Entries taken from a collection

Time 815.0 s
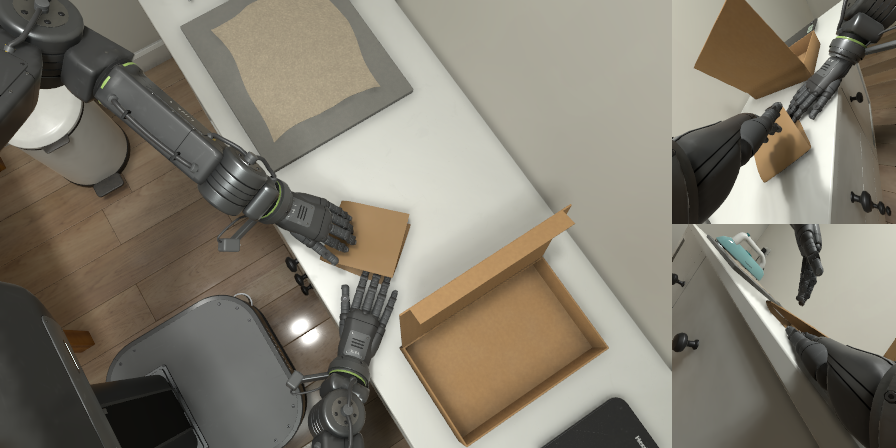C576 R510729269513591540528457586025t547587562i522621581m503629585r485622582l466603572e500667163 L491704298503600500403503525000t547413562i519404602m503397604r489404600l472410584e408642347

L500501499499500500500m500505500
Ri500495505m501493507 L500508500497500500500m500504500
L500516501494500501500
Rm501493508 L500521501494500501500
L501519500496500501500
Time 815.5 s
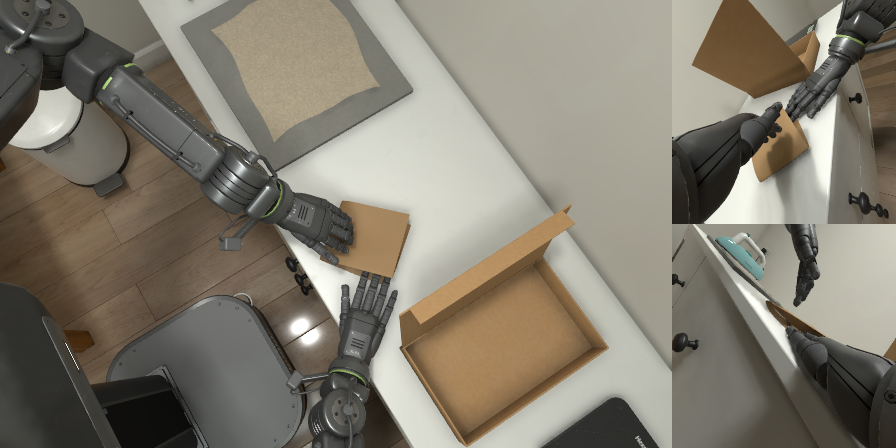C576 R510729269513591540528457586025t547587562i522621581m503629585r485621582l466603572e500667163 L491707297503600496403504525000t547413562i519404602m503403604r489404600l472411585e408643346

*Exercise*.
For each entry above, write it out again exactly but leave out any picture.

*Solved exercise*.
Time 815.0 s
C576 R510729269513591540528457586025t547587562i522621581m503629585r485622582l466603572e500667163 L491704298503600500403503525000t547413562i519404602m503397604r489404600l472410584e408642347

L500501499499500500500m500505500
Ri500495505m501493507 L500508500497500500500m500504500
L500516501494500501500
Rm501493508 L500521501494500501500
L501519500496500501500
Time 815.5 s
C576 R510729269513591540528457586025t547587562i522621581m503629585r485621582l466603572e500667163 L491707297503600496403504525000t547413562i519404602m503403604r489404600l472411585e408643346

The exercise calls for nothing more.